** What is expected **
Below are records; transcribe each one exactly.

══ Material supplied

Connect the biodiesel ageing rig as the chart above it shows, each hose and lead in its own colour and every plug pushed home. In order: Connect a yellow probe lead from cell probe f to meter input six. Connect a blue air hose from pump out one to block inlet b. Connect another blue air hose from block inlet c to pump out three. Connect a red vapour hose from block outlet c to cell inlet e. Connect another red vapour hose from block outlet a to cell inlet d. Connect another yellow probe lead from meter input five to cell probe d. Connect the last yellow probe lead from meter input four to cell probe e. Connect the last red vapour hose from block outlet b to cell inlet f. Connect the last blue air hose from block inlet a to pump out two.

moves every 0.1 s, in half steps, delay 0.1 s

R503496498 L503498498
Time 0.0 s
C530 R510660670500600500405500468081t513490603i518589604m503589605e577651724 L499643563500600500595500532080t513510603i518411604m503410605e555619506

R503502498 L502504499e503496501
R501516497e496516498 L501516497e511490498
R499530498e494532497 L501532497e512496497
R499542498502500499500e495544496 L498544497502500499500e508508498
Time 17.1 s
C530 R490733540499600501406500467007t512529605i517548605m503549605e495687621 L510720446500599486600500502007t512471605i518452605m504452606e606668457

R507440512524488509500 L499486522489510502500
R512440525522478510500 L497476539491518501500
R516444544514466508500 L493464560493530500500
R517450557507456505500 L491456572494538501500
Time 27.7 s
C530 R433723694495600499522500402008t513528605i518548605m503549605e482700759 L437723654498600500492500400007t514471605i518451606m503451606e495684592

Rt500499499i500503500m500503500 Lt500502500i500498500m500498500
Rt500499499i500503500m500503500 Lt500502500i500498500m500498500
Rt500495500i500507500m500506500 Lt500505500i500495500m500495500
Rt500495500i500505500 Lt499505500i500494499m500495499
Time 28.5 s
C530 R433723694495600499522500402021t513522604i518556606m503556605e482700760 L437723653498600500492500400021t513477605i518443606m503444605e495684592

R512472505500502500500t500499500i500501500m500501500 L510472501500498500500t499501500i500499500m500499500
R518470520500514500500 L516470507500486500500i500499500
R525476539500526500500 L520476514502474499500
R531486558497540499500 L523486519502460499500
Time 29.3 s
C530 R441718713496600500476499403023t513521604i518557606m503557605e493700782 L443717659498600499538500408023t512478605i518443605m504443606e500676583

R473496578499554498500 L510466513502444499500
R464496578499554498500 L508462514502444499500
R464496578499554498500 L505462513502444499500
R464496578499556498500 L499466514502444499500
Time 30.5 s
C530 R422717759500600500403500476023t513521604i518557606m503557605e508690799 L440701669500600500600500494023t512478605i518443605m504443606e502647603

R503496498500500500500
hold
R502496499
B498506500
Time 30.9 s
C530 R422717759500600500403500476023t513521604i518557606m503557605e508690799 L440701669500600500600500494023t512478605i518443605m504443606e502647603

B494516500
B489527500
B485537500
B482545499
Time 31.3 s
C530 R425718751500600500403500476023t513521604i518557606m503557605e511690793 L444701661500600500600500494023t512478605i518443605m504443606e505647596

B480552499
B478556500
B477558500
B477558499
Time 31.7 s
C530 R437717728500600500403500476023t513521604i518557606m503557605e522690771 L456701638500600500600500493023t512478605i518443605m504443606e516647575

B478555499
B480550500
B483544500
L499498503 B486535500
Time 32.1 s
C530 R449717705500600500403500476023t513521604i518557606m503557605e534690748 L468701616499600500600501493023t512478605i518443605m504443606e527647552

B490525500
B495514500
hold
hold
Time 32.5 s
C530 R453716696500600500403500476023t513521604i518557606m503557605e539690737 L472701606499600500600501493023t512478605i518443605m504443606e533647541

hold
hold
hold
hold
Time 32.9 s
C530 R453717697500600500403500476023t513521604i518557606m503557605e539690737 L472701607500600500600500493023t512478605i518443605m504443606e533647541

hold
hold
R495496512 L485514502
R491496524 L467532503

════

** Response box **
Connect the biodiesel ageing rig as the chart above it shows, each hose and lead in its own colour and every plug pushed home. In order: Connect a yellow probe lead from cell probe f to meter input six. Connect a blue air hose from pump out one to block inlet b. Connect another blue air hose from block inlet c to pump out three. Connect a red vapour hose from block outlet c to cell inlet e. Connect another red vapour hose from block outlet a to cell inlet d. Connect another yellow probe lead from meter input five to cell probe d. Connect the last yellow probe lead from meter input four to cell probe e. Connect the last red vapour hose from block outlet b to cell inlet f. Connect the last blue air hose from block inlet a to pump out two.

moves every 0.1 s, in half steps, delay 0.1 s

R503496498 L503498498
Time 0.0 s
C530 R510660670500600500405500468081t513490603i518589604m503589605e577651724 L499643563500600500595500532080t513510603i518411604m503410605e555619506

R503502498 L502504499e503496501
R501516497e496516498 L501516497e511490498
R499530498e494532497 L501532497e512496497
R499542498502500499500e495544496 L498544497502500499500e508508498
Time 17.1 s
C530 R490733540499600501406500467007t512529605i517548605m503549605e495687621 L510720446500599486600500502007t512471605i518452605m504452606e606668457

R507440512524488509500 L499486522489510502500
R512440525522478510500 L497476539491518501500
R516444544514466508500 L493464560493530500500
R517450557507456505500 L491456572494538501500
Time 27.7 s
C530 R433723694495600499522500402008t513528605i518548605m503549605e482700759 L437723654498600500492500400007t514471605i518451606m503451606e495684592

Rt500499499i500503500m500503500 Lt500502500i500498500m500498500
Rt500499499i500503500m500503500 Lt500502500i500498500m500498500
Rt500495500i500507500m500506500 Lt500505500i500495500m500495500
Rt500495500i500505500 Lt499505500i500494499m500495499
Time 28.5 s
C530 R433723694495600499522500402021t513522604i518556606m503556605e482700760 L437723653498600500492500400021t513477605i518443606m503444605e495684592

R512472505500502500500t500499500i500501500m500501500 L510472501500498500500t499501500i500499500m500499500
R518470520500514500500 L516470507500486500500i500499500
R525476539500526500500 L520476514502474499500
R531486558497540499500 L523486519502460499500
Time 29.3 s
C530 R441718713496600500476499403023t513521604i518557606m503557605e493700782 L443717659498600499538500408023t512478605i518443605m504443606e500676583

R473496578499554498500 L510466513502444499500
R464496578499554498500 L508462514502444499500
R464496578499554498500 L505462513502444499500
R464496578499556498500 L499466514502444499500
Time 30.5 s
C530 R422717759500600500403500476023t513521604i518557606m503557605e508690799 L440701669500600500600500494023t512478605i518443605m504443606e502647603

R503496498500500500500
hold
R502496499
B498506500
Time 30.9 s
C530 R422717759500600500403500476023t513521604i518557606m503557605e508690799 L440701669500600500600500494023t512478605i518443605m504443606e502647603

B494516500
B489527500
B485537500
B482545499
Time 31.3 s
C530 R425718751500600500403500476023t513521604i518557606m503557605e511690793 L444701661500600500600500494023t512478605i518443605m504443606e505647596

B480552499
B478556500
B477558500
B477558499
Time 31.7 s
C530 R437717728500600500403500476023t513521604i518557606m503557605e522690771 L456701638500600500600500493023t512478605i518443605m504443606e516647575

B478555499
B480550500
B483544500
L499498503 B486535500
Time 32.1 s
C530 R449717705500600500403500476023t513521604i518557606m503557605e534690748 L468701616499600500600501493023t512478605i518443605m504443606e527647552

B490525500
B495514500
hold
hold
Time 32.5 s
C530 R453716696500600500403500476023t513521604i518557606m503557605e539690737 L472701606499600500600501493023t512478605i518443605m504443606e533647541

hold
hold
hold
hold
Time 32.9 s
C530 R453717697500600500403500476023t513521604i518557606m503557605e539690737 L472701607500600500600500493023t512478605i518443605m504443606e533647541

hold
hold
R495496512 L485514502
R491496524 L467532503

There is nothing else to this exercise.